November 18, 2011 at 6:18 pm
Can someone help me doing insert as select * into tab1 in a batches. I have almost billion records to insert and i think inserting in batches would be best way.
November 18, 2011 at 6:40 pm
also the source table is a view and there wont be any ID column for source.
November 19, 2011 at 3:52 am
Create SSIS package.
OR
INSERT ... SELECT * FROM OPENROWSET(BULK...) statement
November 19, 2011 at 4:56 am
DEv, could you please tell what components i have to use for this simple process.
November 19, 2011 at 5:21 am
Tara-1044200 (11/19/2011)
DEv, could you please tell what components i have to use for this simple process.
I am not sure for SSIS but I can help you in starting with 2nd option.
OPENROWSET
( { 'provider_name' , { 'datasource' ; 'user_id' ; 'password'
| 'provider_string' }
, { [ catalog. ] [ schema. ] object
| 'query'
}
| BULK 'data_file' ,
{ FORMATFILE = 'format_file_path' [ <bulk_options> ]
| SINGLE_BLOB | SINGLE_CLOB | SINGLE_NCLOB }
} )
<bulk_options> ::=
[ , CODEPAGE = { 'ACP' | 'OEM' | 'RAW' | 'code_page' } ]
[ , ERRORFILE = 'file_name' ]
[ , FIRSTROW = first_row ]
[ , LASTROW = last_row ]
[ , MAXERRORS = maximum_errors ]
[ , ROWS_PER_BATCH = rows_per_batch ]
[ , ORDER ( { column [ ASC | DESC ] } [ ,...n ] ) [ UNIQUE ]
Example:
SELECT a.*
FROM OPENROWSET('SQLNCLI', 'Server=Seattle1;Trusted_Connection=yes;',
'SELECT GroupName, Name, DepartmentID
FROM AdventureWorks2008R2.HumanResources.Department
ORDER BY GroupName, Name') AS a;
You need to add INSERT INTO clause & ROWS_PER_BATCH option in OPENROWSET to make it workable for you.
November 19, 2011 at 5:42 am
but i am loading data from a view to a table with in same database.
November 19, 2011 at 6:01 am
Tara-1044200 (11/19/2011)
but i am loading data from a view to a table with in same database.
I didn’t get you.
Is it stopping you from using OPENROWSET?
Or
Your question is “Why should I use OPENROWSET in the same DB"?
November 19, 2011 at 8:09 am
yes because source and destination are in the same database is it still ok?
also is there a way to use full cpu power to this inserts faster, may be increasing the threads. how do i do?
November 19, 2011 at 8:29 am
yes because source and destination are in the same database is it still ok?

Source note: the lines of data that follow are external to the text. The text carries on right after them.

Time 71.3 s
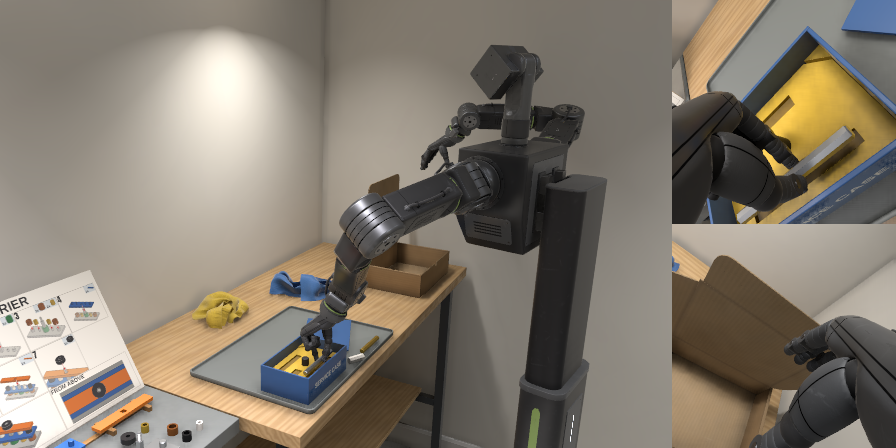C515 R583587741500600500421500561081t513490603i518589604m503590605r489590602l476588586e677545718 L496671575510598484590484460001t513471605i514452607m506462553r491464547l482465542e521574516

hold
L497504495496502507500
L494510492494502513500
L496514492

It should not be a problem but I am not sure. I don't see any harm in trying it.
also is there a way to use full cpu power to this inserts faster, may be increasing the threads. how do i do?

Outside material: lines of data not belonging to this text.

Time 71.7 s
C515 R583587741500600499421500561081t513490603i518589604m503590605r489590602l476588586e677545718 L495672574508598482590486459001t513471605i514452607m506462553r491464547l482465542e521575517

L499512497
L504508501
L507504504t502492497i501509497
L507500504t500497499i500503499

Read it carefully before you choose to implement any.
The OPENROWSET function can accept the following table hints, which provide bulk-load optimizations with the INSERT statement:
•The TABLOCK hint can minimize the number of log records for the insert operation. The recovery model of the database must be set to simple or bulk-logged and the target table cannot be used in replication. For more information, see Prerequisites for Minimal Logging in Bulk Import.
•The IGNORE_CONSTRAINTS hint can temporarily disable FOREIGN KEY and CHECK constraint checking.
•The IGNORE_TRIGGERS hint can temporarily disable trigger execution.
•The KEEPDEFAULTS hint allows the insertion of a table column's default value, if any, instead of NULL when the data record lacks a value for the column.
•The KEEPIDENTITY hint allows the identity values in the imported data file to be used for the identity column in the target table.
November 19, 2011 at 8:49 am
SSIS would be a very simple setup:
You would need a data flow task. in the data flow, you will have an OLEDB Source and an OLEDB destination.
For the source, you specify the view - for the destintation you specify the table (use the fast load option).
Set the max commit and batch size parameters. I would recommend starting at 200,000 and monitoring the log usage and memory usage to see if you can increase that.
Make sure you do this from the server and not your desktop. If you run this on your desktop, the data has to be sent across the wire to your desktop and back up to the server which is a lot of network traffic and will slow it down tremendously.
Jeffrey Williams
“We are all faced with a series of great opportunities brilliantly disguised as impossible situations.”
― Charles R. Swindoll
How to post questions to get better answers faster
Managing Transaction Logs
November 19, 2011 at 8:58 am
SSIS would be a very simple setup:
And this is why I don't like it. It stops the learning curve for DB Developer.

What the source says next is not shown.